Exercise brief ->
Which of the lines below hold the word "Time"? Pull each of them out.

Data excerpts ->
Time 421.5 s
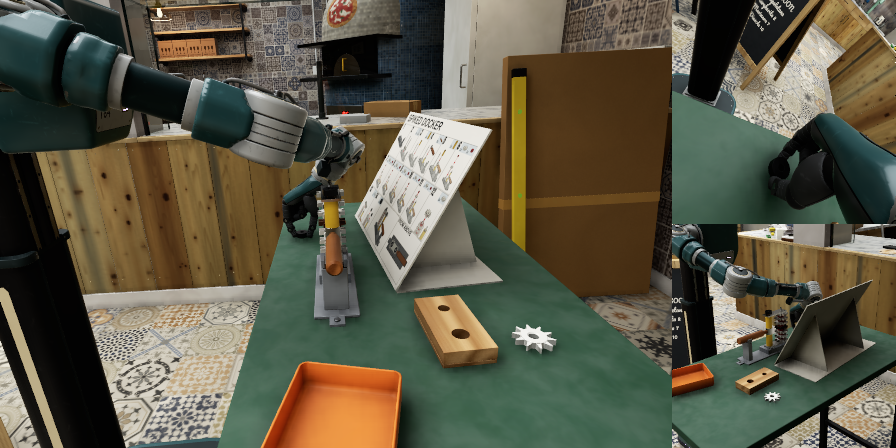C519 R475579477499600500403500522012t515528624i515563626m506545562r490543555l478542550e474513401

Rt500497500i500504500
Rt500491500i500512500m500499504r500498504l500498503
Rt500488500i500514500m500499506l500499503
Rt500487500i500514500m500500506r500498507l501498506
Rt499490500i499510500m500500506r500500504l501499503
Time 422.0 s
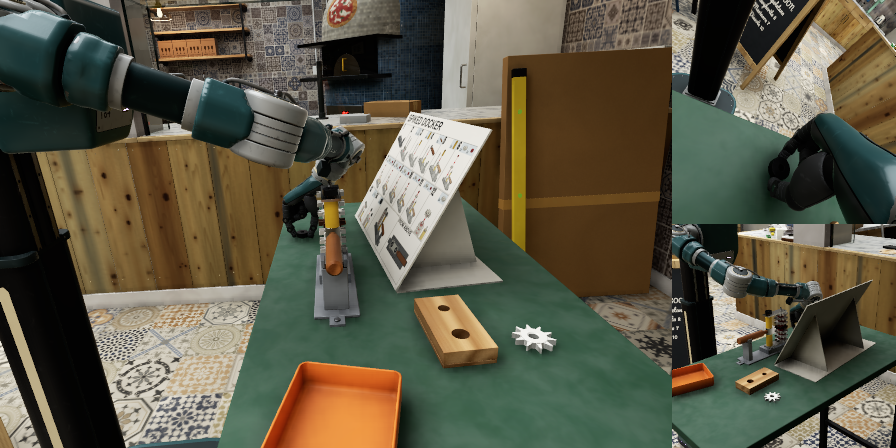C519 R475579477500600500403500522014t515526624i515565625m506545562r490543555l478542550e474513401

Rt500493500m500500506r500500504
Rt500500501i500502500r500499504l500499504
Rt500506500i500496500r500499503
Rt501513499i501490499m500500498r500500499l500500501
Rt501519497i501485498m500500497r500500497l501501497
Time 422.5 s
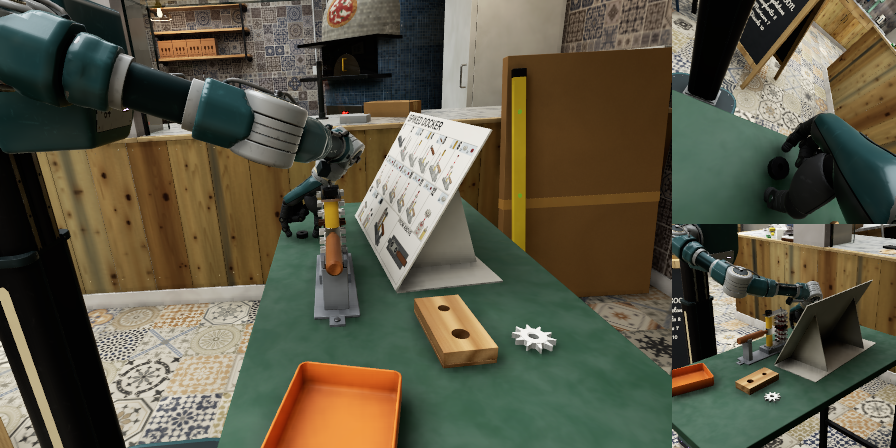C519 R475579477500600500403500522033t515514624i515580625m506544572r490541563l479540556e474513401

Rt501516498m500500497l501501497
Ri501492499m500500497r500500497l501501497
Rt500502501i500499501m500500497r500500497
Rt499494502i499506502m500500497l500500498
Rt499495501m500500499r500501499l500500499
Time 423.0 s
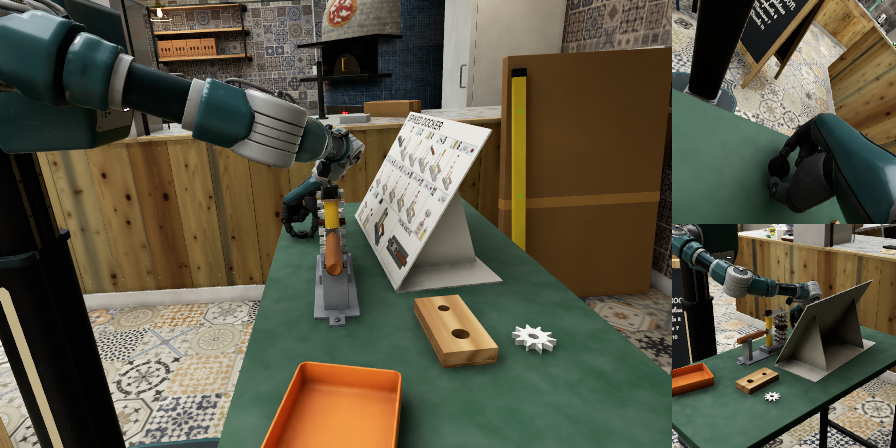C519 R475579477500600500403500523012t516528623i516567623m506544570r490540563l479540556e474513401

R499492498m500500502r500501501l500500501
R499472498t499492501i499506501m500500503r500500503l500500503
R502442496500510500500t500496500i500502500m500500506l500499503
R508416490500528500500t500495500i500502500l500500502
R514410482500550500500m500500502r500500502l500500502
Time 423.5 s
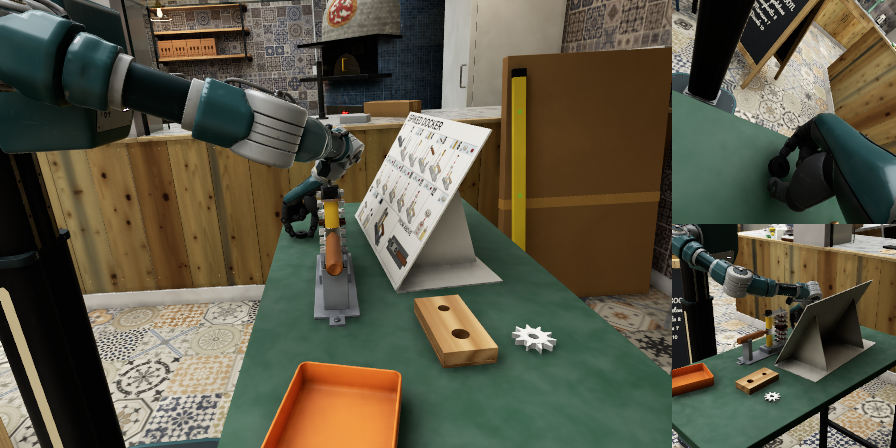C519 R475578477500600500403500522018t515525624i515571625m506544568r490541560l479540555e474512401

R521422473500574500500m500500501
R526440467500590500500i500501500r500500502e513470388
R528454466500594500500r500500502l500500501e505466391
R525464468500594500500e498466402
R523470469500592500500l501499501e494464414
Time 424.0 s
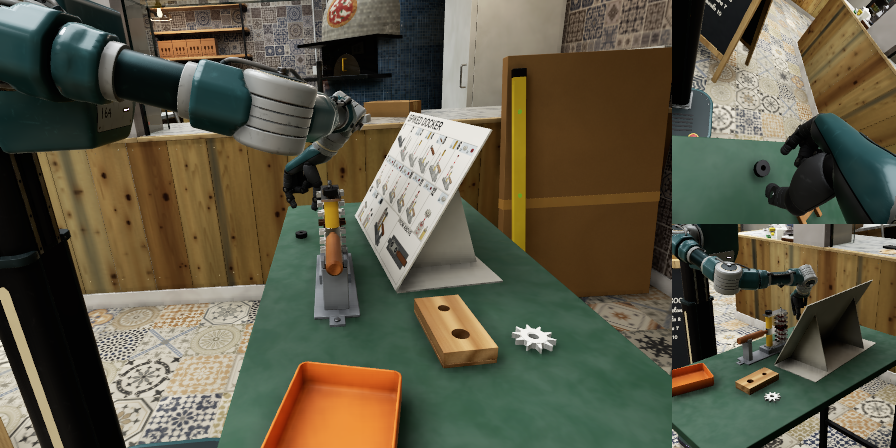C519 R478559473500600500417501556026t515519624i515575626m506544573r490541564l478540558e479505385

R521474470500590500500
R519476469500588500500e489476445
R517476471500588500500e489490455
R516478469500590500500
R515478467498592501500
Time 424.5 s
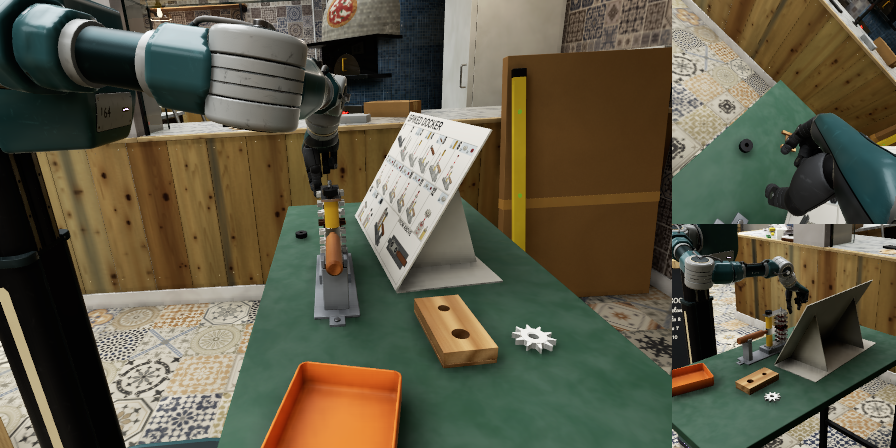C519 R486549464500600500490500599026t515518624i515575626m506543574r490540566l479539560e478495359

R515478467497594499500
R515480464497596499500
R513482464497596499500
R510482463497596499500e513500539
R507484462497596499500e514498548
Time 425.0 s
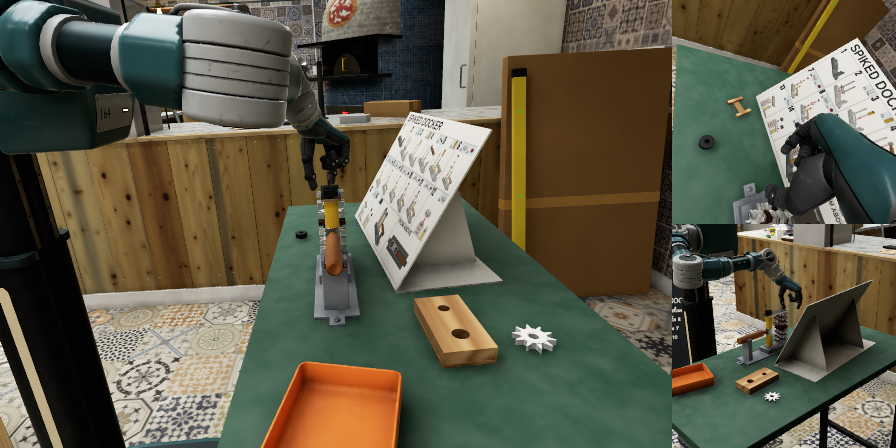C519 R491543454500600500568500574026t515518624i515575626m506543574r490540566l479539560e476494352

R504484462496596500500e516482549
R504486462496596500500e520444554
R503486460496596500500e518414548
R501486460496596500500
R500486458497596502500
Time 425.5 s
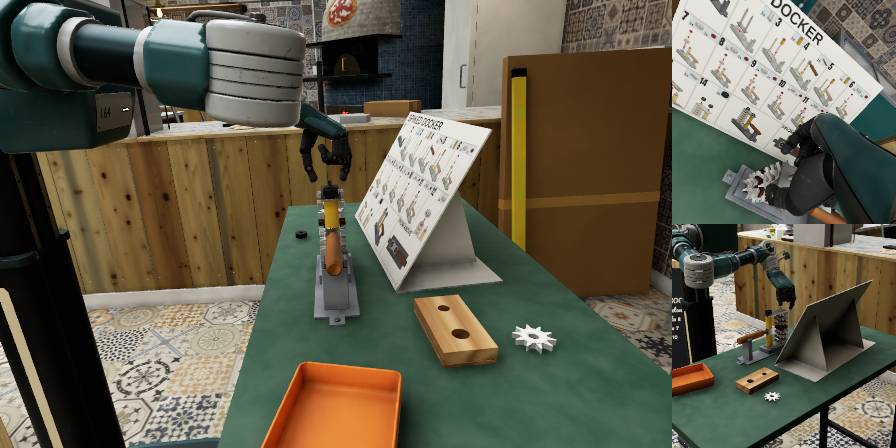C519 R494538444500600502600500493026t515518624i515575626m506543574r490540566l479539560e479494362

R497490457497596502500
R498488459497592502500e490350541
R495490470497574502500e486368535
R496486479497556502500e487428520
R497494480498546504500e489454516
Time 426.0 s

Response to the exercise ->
Time 421.5 s
Time 422.0 s
Time 422.5 s
Time 423.0 s
Time 423.5 s
Time 424.0 s
Time 424.5 s
Time 425.0 s
Time 425.5 s
Time 426.0 s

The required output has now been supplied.